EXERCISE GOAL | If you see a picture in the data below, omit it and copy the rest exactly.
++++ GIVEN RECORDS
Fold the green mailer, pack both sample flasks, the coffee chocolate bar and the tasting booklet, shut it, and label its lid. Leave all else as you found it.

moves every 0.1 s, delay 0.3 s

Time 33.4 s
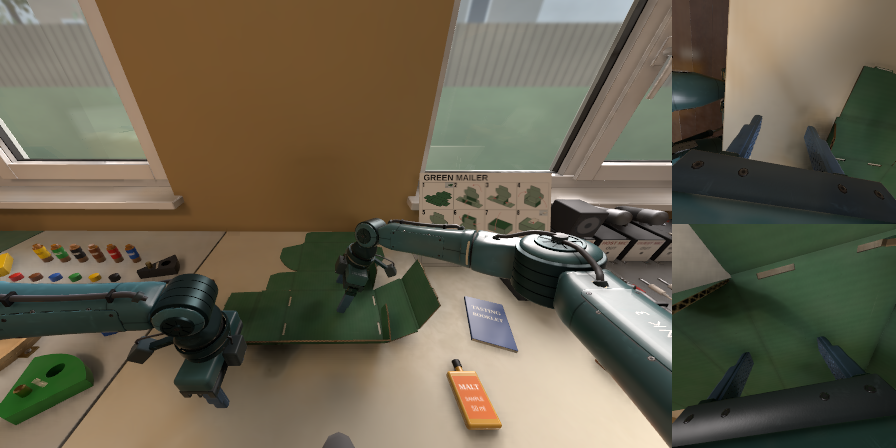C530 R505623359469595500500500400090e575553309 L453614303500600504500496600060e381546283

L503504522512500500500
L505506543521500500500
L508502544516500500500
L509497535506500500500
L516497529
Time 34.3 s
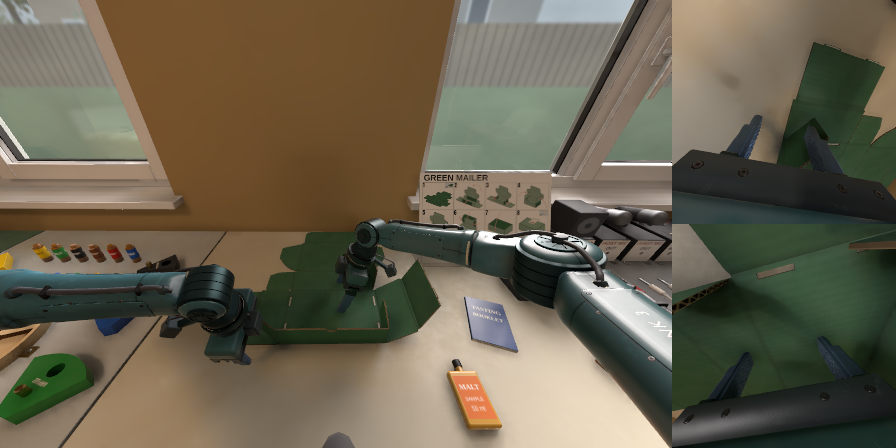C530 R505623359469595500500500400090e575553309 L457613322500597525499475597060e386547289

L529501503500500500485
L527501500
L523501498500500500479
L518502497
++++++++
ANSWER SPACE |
Fold the green mailer, pack both sample flasks, the coffee chocolate bar and the tasting booklet, shut it, and label its lid. Leave all else as you found it.

moves every 0.1 s, delay 0.3 s

Time 33.4 s
C530 R505623359469595500500500400090e575553309 L453614303500600504500496600060e381546283

L503504522512500500500
L505506543521500500500
L508502544516500500500
L509497535506500500500
L516497529
Time 34.3 s
C530 R505623359469595500500500400090e575553309 L457613322500597525499475597060e386547289

L529501503500500500485
L527501500
L523501498500500500479
L518502497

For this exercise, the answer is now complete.